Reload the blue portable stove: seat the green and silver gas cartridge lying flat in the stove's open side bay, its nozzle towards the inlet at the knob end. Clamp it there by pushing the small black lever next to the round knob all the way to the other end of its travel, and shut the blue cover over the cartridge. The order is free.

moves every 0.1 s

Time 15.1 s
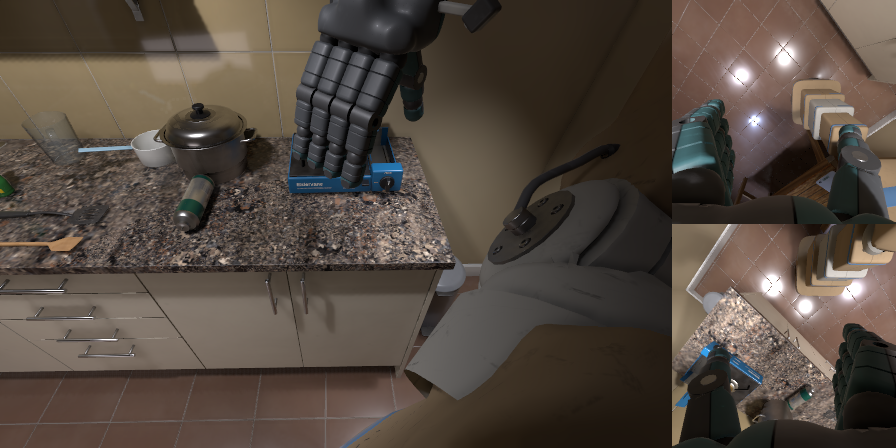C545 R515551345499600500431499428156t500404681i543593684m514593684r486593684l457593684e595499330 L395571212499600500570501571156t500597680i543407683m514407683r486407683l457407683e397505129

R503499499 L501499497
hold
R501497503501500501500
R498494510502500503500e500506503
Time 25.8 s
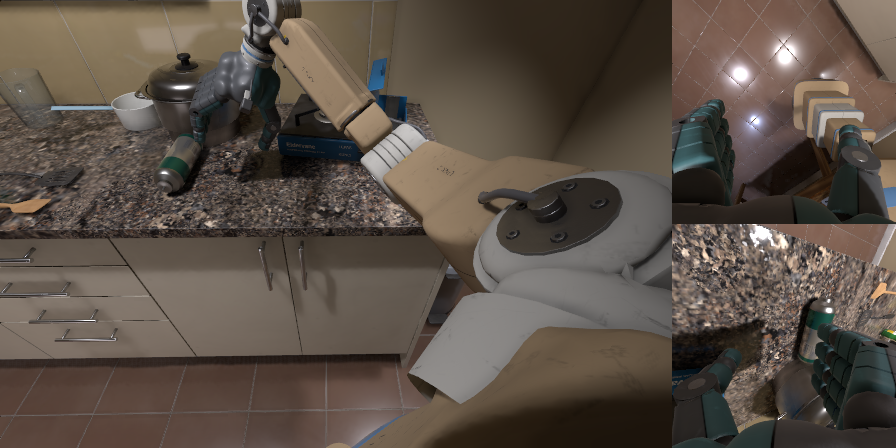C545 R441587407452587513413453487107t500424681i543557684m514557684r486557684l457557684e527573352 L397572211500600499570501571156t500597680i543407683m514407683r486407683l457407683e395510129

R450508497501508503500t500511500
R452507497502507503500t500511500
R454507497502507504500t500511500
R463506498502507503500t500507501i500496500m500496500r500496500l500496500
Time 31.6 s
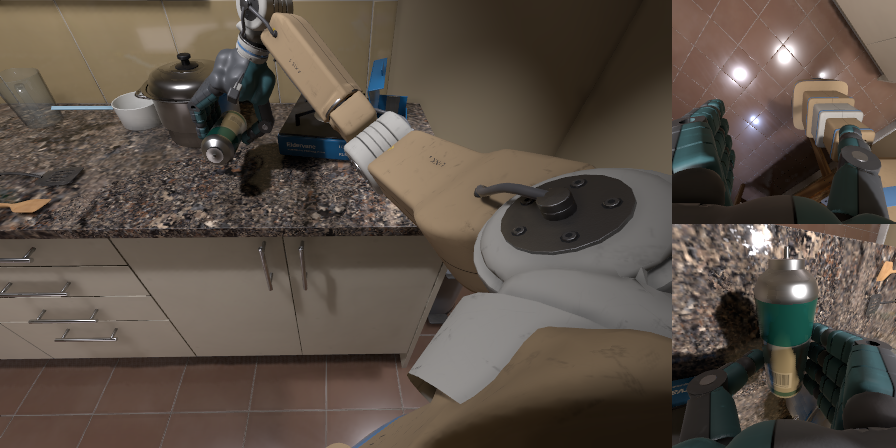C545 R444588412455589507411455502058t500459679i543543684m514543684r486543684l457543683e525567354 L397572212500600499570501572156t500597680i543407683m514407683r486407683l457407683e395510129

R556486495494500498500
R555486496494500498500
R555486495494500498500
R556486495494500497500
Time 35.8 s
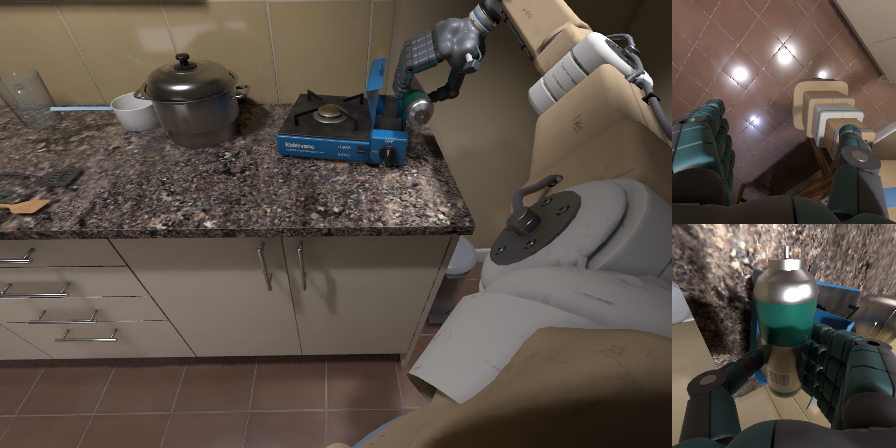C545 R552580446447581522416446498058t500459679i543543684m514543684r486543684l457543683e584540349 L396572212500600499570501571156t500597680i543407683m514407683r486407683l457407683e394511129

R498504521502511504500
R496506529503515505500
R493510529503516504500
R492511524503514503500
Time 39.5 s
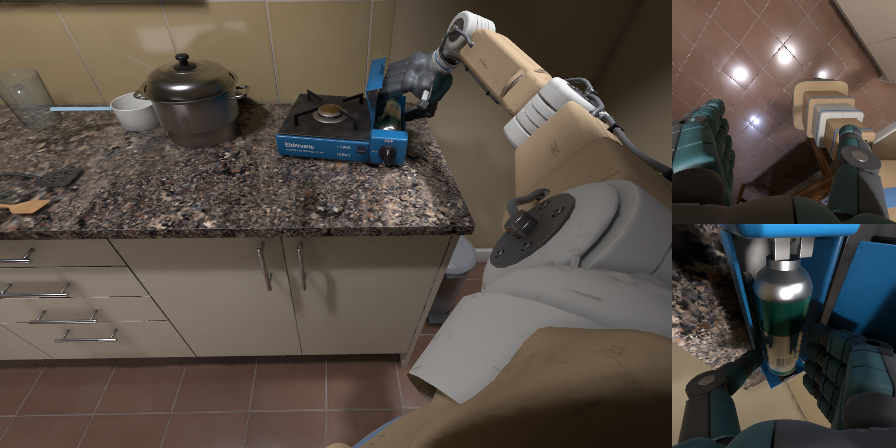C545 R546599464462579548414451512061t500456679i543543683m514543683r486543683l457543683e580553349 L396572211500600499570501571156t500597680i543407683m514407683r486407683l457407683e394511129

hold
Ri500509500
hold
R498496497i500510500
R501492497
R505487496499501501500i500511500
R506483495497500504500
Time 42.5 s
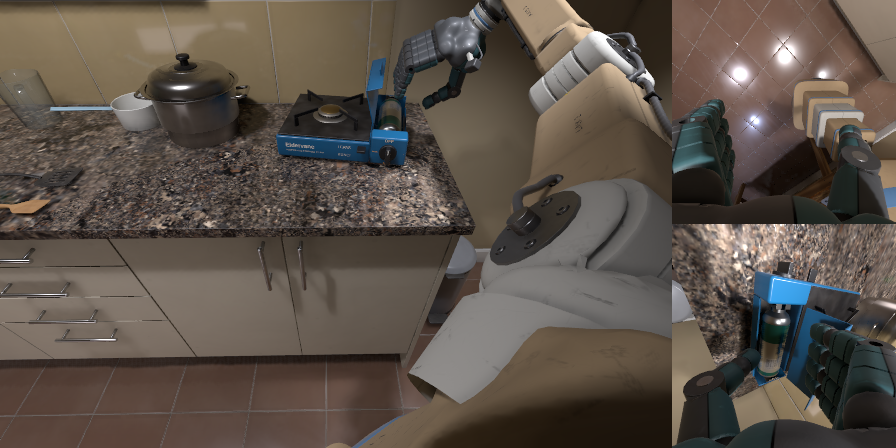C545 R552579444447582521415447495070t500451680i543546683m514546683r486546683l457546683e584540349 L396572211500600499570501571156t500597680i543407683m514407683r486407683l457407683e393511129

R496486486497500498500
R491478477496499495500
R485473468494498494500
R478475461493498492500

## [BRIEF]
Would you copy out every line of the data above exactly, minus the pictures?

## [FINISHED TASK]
Reload the blue portable stove: seat the green and silver gas cartridge lying flat in the stove's open side bay, its nozzle towards the inlet at the knob end. Clamp it there by pushing the small black lever next to the round knob all the way to the other end of its travel, and shut the blue cover over the cartridge. The order is free.

moves every 0.1 s

Time 15.1 s
C545 R515551345499600500431499428156t500404681i543593684m514593684r486593684l457593684e595499330 L395571212499600500570501571156t500597680i543407683m514407683r486407683l457407683e397505129

R503499499 L501499497
hold
R501497503501500501500
R498494510502500503500e500506503
Time 25.8 s
C545 R441587407452587513413453487107t500424681i543557684m514557684r486557684l457557684e527573352 L397572211500600499570501571156t500597680i543407683m514407683r486407683l457407683e395510129

R450508497501508503500t500511500
R452507497502507503500t500511500
R454507497502507504500t500511500
R463506498502507503500t500507501i500496500m500496500r500496500l500496500
Time 31.6 s
C545 R444588412455589507411455502058t500459679i543543684m514543684r486543684l457543683e525567354 L397572212500600499570501572156t500597680i543407683m514407683r486407683l457407683e395510129

R556486495494500498500
R555486496494500498500
R555486495494500498500
R556486495494500497500
Time 35.8 s
C545 R552580446447581522416446498058t500459679i543543684m514543684r486543684l457543683e584540349 L396572212500600499570501571156t500597680i543407683m514407683r486407683l457407683e394511129

R498504521502511504500
R496506529503515505500
R493510529503516504500
R492511524503514503500
Time 39.5 s
C545 R546599464462579548414451512061t500456679i543543683m514543683r486543683l457543683e580553349 L396572211500600499570501571156t500597680i543407683m514407683r486407683l457407683e394511129

hold
Ri500509500
hold
R498496497i500510500
R501492497
R505487496499501501500i500511500
R506483495497500504500
Time 42.5 s
C545 R552579444447582521415447495070t500451680i543546683m514546683r486546683l457546683e584540349 L396572211500600499570501571156t500597680i543407683m514407683r486407683l457407683e393511129

R496486486497500498500
R491478477496499495500
R485473468494498494500
R478475461493498492500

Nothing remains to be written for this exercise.